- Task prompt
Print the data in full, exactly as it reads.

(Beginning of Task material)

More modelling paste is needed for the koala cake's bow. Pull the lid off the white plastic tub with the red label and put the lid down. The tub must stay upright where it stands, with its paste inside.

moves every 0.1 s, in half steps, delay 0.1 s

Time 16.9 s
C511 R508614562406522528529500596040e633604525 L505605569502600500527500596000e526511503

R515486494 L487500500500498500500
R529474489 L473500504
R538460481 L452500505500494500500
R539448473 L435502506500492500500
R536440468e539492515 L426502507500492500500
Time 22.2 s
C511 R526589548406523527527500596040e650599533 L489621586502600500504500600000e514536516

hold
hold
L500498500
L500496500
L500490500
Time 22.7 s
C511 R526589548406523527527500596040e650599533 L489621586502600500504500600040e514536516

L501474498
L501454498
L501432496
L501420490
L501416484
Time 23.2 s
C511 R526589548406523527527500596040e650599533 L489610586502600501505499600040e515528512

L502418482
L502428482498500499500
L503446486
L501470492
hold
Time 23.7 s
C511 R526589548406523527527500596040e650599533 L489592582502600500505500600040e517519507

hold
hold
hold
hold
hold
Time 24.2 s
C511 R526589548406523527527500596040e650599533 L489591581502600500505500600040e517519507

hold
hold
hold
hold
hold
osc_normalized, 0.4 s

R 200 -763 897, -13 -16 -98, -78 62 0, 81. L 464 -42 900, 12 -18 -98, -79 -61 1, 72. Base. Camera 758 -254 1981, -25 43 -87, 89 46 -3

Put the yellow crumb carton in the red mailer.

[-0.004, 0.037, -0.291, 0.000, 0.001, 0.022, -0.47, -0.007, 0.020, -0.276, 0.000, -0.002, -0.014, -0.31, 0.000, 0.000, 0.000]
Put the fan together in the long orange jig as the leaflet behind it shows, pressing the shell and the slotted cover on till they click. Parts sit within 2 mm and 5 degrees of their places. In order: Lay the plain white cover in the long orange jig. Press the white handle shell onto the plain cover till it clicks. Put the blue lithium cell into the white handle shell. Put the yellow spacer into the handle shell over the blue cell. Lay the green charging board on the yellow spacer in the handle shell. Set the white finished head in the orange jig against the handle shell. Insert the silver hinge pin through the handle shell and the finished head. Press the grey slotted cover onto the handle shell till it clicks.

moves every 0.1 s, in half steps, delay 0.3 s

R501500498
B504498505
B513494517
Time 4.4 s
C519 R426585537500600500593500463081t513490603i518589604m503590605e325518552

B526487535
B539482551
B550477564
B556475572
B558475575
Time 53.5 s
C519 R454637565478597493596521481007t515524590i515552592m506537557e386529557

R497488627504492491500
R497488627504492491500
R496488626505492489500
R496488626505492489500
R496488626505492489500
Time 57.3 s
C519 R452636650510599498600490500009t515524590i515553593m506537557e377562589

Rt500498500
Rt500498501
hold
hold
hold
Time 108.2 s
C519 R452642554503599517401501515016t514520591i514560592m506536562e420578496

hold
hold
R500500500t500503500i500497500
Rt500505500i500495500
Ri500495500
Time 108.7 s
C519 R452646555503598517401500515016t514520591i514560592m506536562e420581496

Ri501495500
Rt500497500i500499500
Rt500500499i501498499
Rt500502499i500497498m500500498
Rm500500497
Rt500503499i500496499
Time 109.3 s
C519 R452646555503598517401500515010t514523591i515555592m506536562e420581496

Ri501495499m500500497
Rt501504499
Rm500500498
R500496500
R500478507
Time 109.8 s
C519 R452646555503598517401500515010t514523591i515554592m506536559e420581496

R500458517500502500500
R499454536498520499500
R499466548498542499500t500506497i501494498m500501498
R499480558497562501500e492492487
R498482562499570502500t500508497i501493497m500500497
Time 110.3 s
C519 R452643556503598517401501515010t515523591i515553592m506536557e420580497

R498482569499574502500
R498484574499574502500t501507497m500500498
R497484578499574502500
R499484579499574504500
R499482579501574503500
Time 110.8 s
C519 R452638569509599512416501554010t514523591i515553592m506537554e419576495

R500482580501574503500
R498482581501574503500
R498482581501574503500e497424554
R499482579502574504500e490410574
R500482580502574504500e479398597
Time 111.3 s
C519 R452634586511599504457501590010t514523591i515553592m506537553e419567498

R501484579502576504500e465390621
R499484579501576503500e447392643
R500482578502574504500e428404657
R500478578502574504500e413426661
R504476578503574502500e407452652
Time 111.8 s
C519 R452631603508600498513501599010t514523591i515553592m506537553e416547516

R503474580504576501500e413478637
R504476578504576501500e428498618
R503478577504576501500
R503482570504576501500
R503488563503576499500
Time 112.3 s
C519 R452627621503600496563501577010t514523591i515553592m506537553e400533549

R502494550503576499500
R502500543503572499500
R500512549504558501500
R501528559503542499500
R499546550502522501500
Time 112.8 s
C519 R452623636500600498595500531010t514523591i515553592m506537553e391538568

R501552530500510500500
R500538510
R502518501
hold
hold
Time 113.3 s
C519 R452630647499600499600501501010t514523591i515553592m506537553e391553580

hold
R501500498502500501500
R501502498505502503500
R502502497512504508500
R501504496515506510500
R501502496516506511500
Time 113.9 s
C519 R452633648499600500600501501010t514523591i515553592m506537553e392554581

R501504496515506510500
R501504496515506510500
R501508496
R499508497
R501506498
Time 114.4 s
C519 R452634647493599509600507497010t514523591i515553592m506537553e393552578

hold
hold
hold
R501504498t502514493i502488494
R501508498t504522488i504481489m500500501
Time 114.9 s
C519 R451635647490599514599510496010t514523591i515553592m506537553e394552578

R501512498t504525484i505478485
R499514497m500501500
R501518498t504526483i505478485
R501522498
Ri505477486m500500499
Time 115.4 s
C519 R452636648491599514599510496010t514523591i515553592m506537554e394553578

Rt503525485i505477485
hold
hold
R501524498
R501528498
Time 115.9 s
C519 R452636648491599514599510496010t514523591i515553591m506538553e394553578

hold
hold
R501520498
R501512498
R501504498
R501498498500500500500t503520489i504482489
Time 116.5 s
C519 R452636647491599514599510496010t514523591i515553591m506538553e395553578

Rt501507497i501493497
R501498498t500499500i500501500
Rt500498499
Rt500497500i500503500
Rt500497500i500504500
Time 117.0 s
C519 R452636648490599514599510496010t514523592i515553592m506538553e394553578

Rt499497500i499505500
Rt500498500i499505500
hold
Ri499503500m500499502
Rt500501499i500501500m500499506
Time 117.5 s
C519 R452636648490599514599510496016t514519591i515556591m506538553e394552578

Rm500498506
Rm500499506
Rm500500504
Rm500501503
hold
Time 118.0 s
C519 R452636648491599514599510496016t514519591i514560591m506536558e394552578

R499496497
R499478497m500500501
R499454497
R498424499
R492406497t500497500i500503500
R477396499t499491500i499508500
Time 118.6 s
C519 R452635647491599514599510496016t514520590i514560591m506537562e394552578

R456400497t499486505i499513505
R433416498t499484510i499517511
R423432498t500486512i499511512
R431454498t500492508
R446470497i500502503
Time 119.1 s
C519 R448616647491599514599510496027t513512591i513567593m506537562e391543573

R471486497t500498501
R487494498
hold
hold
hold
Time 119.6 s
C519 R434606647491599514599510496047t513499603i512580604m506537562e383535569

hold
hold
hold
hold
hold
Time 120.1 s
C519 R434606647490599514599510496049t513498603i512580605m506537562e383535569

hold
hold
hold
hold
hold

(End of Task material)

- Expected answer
More modelling paste is needed for the koala cake's bow. Pull the lid off the white plastic tub with the red label and put the lid down. The tub must stay upright where it stands, with its paste inside.

moves every 0.1 s, in half steps, delay 0.1 s

Time 16.9 s
C511 R508614562406522528529500596040e633604525 L505605569502600500527500596000e526511503

R515486494 L487500500500498500500
R529474489 L473500504
R538460481 L452500505500494500500
R539448473 L435502506500492500500
R536440468e539492515 L426502507500492500500
Time 22.2 s
C511 R526589548406523527527500596040e650599533 L489621586502600500504500600000e514536516

hold
hold
L500498500
L500496500
L500490500
Time 22.7 s
C511 R526589548406523527527500596040e650599533 L489621586502600500504500600040e514536516

L501474498
L501454498
L501432496
L501420490
L501416484
Time 23.2 s
C511 R526589548406523527527500596040e650599533 L489610586502600501505499600040e515528512

L502418482
L502428482498500499500
L503446486
L501470492
hold
Time 23.7 s
C511 R526589548406523527527500596040e650599533 L489592582502600500505500600040e517519507

hold
hold
hold
hold
hold
Time 24.2 s
C511 R526589548406523527527500596040e650599533 L489591581502600500505500600040e517519507

hold
hold
hold
hold
hold
osc_normalized, 0.4 s

R 200 -763 897, -13 -16 -98, -78 62 0, 81. L 464 -42 900, 12 -18 -98, -79 -61 1, 72. Base. Camera 758 -254 1981, -25 43 -87, 89 46 -3

Put the yellow crumb carton in the red mailer.

[-0.004, 0.037, -0.291, 0.000, 0.001, 0.022, -0.47, -0.007, 0.020, -0.276, 0.000, -0.002, -0.014, -0.31, 0.000, 0.000, 0.000]
Put the fan together in the long orange jig as the leaflet behind it shows, pressing the shell and the slotted cover on till they click. Parts sit within 2 mm and 5 degrees of their places. In order: Lay the plain white cover in the long orange jig. Press the white handle shell onto the plain cover till it clicks. Put the blue lithium cell into the white handle shell. Put the yellow spacer into the handle shell over the blue cell. Lay the green charging board on the yellow spacer in the handle shell. Set the white finished head in the orange jig against the handle shell. Insert the silver hinge pin through the handle shell and the finished head. Press the grey slotted cover onto the handle shell till it clicks.

moves every 0.1 s, in half steps, delay 0.3 s

R501500498
B504498505
B513494517
Time 4.4 s
C519 R426585537500600500593500463081t513490603i518589604m503590605e325518552

B526487535
B539482551
B550477564
B556475572
B558475575
Time 53.5 s
C519 R454637565478597493596521481007t515524590i515552592m506537557e386529557

R497488627504492491500
R497488627504492491500
R496488626505492489500
R496488626505492489500
R496488626505492489500
Time 57.3 s
C519 R452636650510599498600490500009t515524590i515553593m506537557e377562589

Rt500498500
Rt500498501
hold
hold
hold
Time 108.2 s
C519 R452642554503599517401501515016t514520591i514560592m506536562e420578496

hold
hold
R500500500t500503500i500497500
Rt500505500i500495500
Ri500495500
Time 108.7 s
C519 R452646555503598517401500515016t514520591i514560592m506536562e420581496

Ri501495500
Rt500497500i500499500
Rt500500499i501498499
Rt500502499i500497498m500500498
Rm500500497
Rt500503499i500496499
Time 109.3 s
C519 R452646555503598517401500515010t514523591i515555592m506536562e420581496

Ri501495499m500500497
Rt501504499
Rm500500498
R500496500
R500478507
Time 109.8 s
C519 R452646555503598517401500515010t514523591i515554592m506536559e420581496

R500458517500502500500
R499454536498520499500
R499466548498542499500t500506497i501494498m500501498
R499480558497562501500e492492487
R498482562499570502500t500508497i501493497m500500497
Time 110.3 s
C519 R452643556503598517401501515010t515523591i515553592m506536557e420580497

R498482569499574502500
R498484574499574502500t501507497m500500498
R497484578499574502500
R499484579499574504500
R499482579501574503500
Time 110.8 s
C519 R452638569509599512416501554010t514523591i515553592m506537554e419576495

R500482580501574503500
R498482581501574503500
R498482581501574503500e497424554
R499482579502574504500e490410574
R500482580502574504500e479398597
Time 111.3 s
C519 R452634586511599504457501590010t514523591i515553592m506537553e419567498

R501484579502576504500e465390621
R499484579501576503500e447392643
R500482578502574504500e428404657
R500478578502574504500e413426661
R504476578503574502500e407452652
Time 111.8 s
C519 R452631603508600498513501599010t514523591i515553592m506537553e416547516

R503474580504576501500e413478637
R504476578504576501500e428498618
R503478577504576501500
R503482570504576501500
R503488563503576499500
Time 112.3 s
C519 R452627621503600496563501577010t514523591i515553592m506537553e400533549

R502494550503576499500
R502500543503572499500
R500512549504558501500
R501528559503542499500
R499546550502522501500
Time 112.8 s
C519 R452623636500600498595500531010t514523591i515553592m506537553e391538568

R501552530500510500500
R500538510
R502518501
hold
hold
Time 113.3 s
C519 R452630647499600499600501501010t514523591i515553592m506537553e391553580

hold
R501500498502500501500
R501502498505502503500
R502502497512504508500
R501504496515506510500
R501502496516506511500
Time 113.9 s
C519 R452633648499600500600501501010t514523591i515553592m506537553e392554581

R501504496515506510500
R501504496515506510500
R501508496
R499508497
R501506498
Time 114.4 s
C519 R452634647493599509600507497010t514523591i515553592m506537553e393552578

hold
hold
hold
R501504498t502514493i502488494
R501508498t504522488i504481489m500500501
Time 114.9 s
C519 R451635647490599514599510496010t514523591i515553592m506537553e394552578

R501512498t504525484i505478485
R499514497m500501500
R501518498t504526483i505478485
R501522498
Ri505477486m500500499
Time 115.4 s
C519 R452636648491599514599510496010t514523591i515553592m506537554e394553578

Rt503525485i505477485
hold
hold
R501524498
R501528498
Time 115.9 s
C519 R452636648491599514599510496010t514523591i515553591m506538553e394553578

hold
hold
R501520498
R501512498
R501504498
R501498498500500500500t503520489i504482489
Time 116.5 s
C519 R452636647491599514599510496010t514523591i515553591m506538553e395553578

Rt501507497i501493497
R501498498t500499500i500501500
Rt500498499
Rt500497500i500503500
Rt500497500i500504500
Time 117.0 s
C519 R452636648490599514599510496010t514523592i515553592m506538553e394553578

Rt499497500i499505500
Rt500498500i499505500
hold
Ri499503500m500499502
Rt500501499i500501500m500499506
Time 117.5 s
C519 R452636648490599514599510496016t514519591i515556591m506538553e394552578

Rm500498506
Rm500499506
Rm500500504
Rm500501503
hold
Time 118.0 s
C519 R452636648491599514599510496016t514519591i514560591m506536558e394552578

R499496497
R499478497m500500501
R499454497
R498424499
R492406497t500497500i500503500
R477396499t499491500i499508500
Time 118.6 s
C519 R452635647491599514599510496016t514520590i514560591m506537562e394552578

R456400497t499486505i499513505
R433416498t499484510i499517511
R423432498t500486512i499511512
R431454498t500492508
R446470497i500502503
Time 119.1 s
C519 R448616647491599514599510496027t513512591i513567593m506537562e391543573

R471486497t500498501
R487494498
hold
hold
hold
Time 119.6 s
C519 R434606647491599514599510496047t513499603i512580604m506537562e383535569

hold
hold
hold
hold
hold
Time 120.1 s
C519 R434606647490599514599510496049t513498603i512580605m506537562e383535569

hold
hold
hold
hold
hold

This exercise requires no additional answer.